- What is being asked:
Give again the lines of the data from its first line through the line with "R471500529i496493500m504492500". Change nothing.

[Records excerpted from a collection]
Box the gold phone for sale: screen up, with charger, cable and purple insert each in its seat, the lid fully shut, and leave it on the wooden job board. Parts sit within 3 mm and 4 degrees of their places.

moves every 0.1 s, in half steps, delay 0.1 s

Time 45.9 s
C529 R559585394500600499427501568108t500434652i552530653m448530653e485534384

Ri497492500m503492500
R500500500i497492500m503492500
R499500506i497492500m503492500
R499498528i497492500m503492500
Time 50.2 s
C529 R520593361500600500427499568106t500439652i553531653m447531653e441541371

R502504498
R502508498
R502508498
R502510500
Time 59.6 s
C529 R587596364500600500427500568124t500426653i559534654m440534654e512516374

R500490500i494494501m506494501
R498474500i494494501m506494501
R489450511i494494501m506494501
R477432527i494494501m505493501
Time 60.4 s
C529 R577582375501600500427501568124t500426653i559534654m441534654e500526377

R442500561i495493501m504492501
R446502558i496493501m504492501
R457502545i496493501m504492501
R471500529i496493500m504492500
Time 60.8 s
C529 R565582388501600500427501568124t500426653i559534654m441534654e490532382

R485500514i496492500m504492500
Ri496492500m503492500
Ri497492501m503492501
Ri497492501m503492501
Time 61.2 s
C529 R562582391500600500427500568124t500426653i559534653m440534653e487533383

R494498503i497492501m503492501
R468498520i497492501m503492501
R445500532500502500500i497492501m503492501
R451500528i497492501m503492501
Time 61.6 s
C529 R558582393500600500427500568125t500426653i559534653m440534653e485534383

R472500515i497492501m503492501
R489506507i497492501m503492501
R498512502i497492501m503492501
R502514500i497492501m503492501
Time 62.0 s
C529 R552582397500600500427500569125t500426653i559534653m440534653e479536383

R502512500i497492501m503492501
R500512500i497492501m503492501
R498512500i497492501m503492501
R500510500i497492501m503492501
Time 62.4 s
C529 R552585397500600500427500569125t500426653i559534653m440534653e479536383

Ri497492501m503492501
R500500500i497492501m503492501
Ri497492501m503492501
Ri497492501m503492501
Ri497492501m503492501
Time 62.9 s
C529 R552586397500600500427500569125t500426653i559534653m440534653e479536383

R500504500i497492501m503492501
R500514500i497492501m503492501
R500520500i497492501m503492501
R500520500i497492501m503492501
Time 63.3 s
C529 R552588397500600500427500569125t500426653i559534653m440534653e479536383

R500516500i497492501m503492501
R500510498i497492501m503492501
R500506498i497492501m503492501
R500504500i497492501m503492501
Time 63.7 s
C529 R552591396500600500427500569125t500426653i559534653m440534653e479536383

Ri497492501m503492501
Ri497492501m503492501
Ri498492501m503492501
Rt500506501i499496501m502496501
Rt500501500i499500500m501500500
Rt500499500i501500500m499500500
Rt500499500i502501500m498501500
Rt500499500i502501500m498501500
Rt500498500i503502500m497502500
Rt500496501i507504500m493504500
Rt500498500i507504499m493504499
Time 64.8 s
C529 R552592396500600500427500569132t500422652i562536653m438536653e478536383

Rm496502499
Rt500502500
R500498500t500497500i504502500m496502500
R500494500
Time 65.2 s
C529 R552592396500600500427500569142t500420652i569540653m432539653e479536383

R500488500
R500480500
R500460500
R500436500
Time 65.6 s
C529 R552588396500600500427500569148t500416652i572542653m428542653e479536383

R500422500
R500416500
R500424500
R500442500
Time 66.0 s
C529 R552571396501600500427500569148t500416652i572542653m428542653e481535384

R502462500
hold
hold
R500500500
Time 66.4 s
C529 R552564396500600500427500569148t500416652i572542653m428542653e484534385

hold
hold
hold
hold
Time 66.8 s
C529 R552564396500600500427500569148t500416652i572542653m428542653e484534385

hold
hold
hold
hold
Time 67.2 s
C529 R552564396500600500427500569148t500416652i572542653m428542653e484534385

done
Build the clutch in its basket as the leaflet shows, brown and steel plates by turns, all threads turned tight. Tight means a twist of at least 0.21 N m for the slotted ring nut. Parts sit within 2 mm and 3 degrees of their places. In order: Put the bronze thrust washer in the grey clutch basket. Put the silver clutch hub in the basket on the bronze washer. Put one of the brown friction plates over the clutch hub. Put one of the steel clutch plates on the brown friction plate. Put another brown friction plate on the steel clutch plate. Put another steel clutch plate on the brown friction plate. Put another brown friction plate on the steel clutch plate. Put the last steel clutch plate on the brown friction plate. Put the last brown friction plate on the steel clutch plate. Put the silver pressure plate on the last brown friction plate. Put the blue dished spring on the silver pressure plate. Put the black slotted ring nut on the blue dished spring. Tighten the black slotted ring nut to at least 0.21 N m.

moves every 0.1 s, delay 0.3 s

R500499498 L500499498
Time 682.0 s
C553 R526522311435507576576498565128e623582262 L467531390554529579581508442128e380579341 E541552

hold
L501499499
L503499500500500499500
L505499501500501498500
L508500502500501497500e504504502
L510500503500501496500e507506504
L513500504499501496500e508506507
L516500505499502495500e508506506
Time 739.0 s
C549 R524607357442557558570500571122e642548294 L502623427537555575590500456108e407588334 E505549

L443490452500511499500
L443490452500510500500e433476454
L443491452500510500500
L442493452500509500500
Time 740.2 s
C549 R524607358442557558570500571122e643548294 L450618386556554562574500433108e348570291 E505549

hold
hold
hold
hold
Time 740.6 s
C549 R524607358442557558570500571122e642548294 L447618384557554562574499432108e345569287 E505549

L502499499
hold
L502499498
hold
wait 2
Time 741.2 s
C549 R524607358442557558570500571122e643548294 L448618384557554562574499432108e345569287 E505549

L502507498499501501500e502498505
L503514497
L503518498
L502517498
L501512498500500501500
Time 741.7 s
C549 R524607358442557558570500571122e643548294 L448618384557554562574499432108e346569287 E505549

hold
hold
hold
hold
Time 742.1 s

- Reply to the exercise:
Box the gold phone for sale: screen up, with charger, cable and purple insert each in its seat, the lid fully shut, and leave it on the wooden job board. Parts sit within 3 mm and 4 degrees of their places.

moves every 0.1 s, in half steps, delay 0.1 s

Time 45.9 s
C529 R559585394500600499427501568108t500434652i552530653m448530653e485534384

Ri497492500m503492500
R500500500i497492500m503492500
R499500506i497492500m503492500
R499498528i497492500m503492500
Time 50.2 s
C529 R520593361500600500427499568106t500439652i553531653m447531653e441541371

R502504498
R502508498
R502508498
R502510500
Time 59.6 s
C529 R587596364500600500427500568124t500426653i559534654m440534654e512516374

R500490500i494494501m506494501
R498474500i494494501m506494501
R489450511i494494501m506494501
R477432527i494494501m505493501
Time 60.4 s
C529 R577582375501600500427501568124t500426653i559534654m441534654e500526377

R442500561i495493501m504492501
R446502558i496493501m504492501
R457502545i496493501m504492501
R471500529i496493500m504492500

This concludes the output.